> It might take years until the general consensus is negative about the effects of these tools.
The only thing I'm seeing offline are people who already think AI is trash, untrustworthy, and harmful, while also occasionally being convenient when the stakes are extremely low (random search results mostly) or as a fun toy ("Look I'm a ghibli character!")
I don't think it'll take long for the masses to sour to AI and the more aggressively it's pushed on them by companies, or the more it negatively impacts their life when someone they depend on and should know better uses it and it screws up the quicker that'll happen.
I work in Customer Success so I have to screenshare with a decent number of engineers working for customers - startups and BigCos.
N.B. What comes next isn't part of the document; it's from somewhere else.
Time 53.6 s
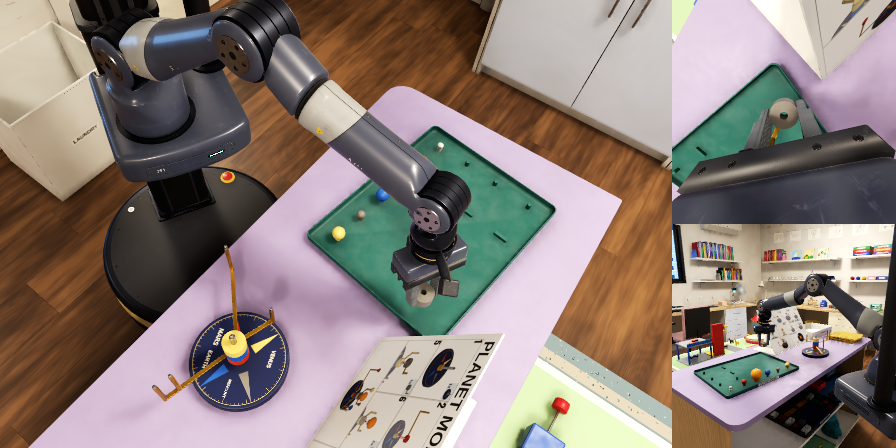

The number of them who just blindly put shit into an AI prompt is incredible. I don't know if they were better engineers before LLMs? But I just watch them blindly pass flags that don't exist to CLIs and then throw their hands up. I can't imagine it's faster than a (non-LLM) Google search or using the -h flag, but they just turn their brains off.
An underrated concern (IMO) is the impact of COVID on cognition. I think a lot of people who got sick have gotten more tired and find this kind of work more challenging than they used to. Maybe they have a harder time "getting in the zone".
Personally, I still struggle with Long COVID symptoms. This includes brain fog and difficulty focusing. Before the pandemic I would say I was in the top 10% of engineers for my narrow slice of expertise - always getting exceptional perf reviews, never had trouble moving roles and picking up new technologies. Nowadays I find it much harder to get started in the morning, and I have to take more breaks during the day to reset my focus. At 5PM I'm exhausted and I can't keep pushing solving a problem into the evening.
I can see how the same kind of cognitive fatigue would make LLM "assistance" appealing, even if it's wrong, because it's so much less work.
Reading this, I'm wondering if I'm suffering "Long Covid"
I've recently had tons of memory and brain fog. I thought it was related to stress, and it's severe enough that I'm on medical leave from work right now
My memory is absolutely terrible
Do you know if it is possible to test or verify if it's COVID related?
I haven't had a lot of success so far in getting a diagnosis, there's a lot of different possible things that can be wrong. Chronic Fatigue Syndrome is one place to start. I'm seeing an allergist about MCAS, I've had limited success taking antihistamines and anti-inflammatory drugs.
Mostly you talk to your doctor and read stuff and advocate for more testing to figure out why you're not able to function like before. Even if it's not "Long COVID" it definitely sounds like something is causing these problems and you should get it looked at.
> An underrated concern (IMO) is the impact of COVID on cognition
Car accidents came down from the Covid uptick but only slightly. Aviation... ugh.
And there is some evidence it accelerates Altzheimer's and other dementias. We are so screwed.
This is precisely the problem: users still need to screen and reason about results of LLMs. I am not sure what is generating this implied permission structure, but it does seem to exist.
(I don't mean to imply that parent doesn't know this, it just seems worth saying explicitly)
Doesn’t matter. If they feel “good enough” that’s already “good enough”. Super majority of the world doesn’t revolve around truth seeking, fact -checking or curiosity.
The things I have noted offline included a HK case where someone got a link to a zoom call with what seemed to be his team mates and CFO, and then transferring money as per the CFOs instructions.
The error here was to click on a phishing email.
But something I have seen myself is Tim Cook talking about a crypto coin right after the 2024 Apple keynote, on a YT channel that showed the Apple logo. It took me a bit to realize and reassure myself that it was a scam. Even though it was a video of the shoulders up.
The bigger issue we face isn’t the outright fraud and scamming, it’s that our ability to make out fakes easily is weakened - the Liar’s dividend.
It’s by default a shot in the arm for bullshit and lies.
On some days I wonder if the inability to sort between lies, misinformation, initial ideas, fair debate, argument, theory and fact at scale - is the great filter.
The only thing I'm seeing offline are people who already think AI is trash, untrustworthy, and harmful, while also occasionally being convenient when the stakes are extremely low (random search results mostly) or as a fun toy ("Look I'm a ghibli character!")
I don't think it'll take long for the masses to sour to AI and the more aggressively it's pushed on them by companies, or the more it negatively impacts their life when someone they depend on and should know better uses it and it screws up the quicker that'll happen.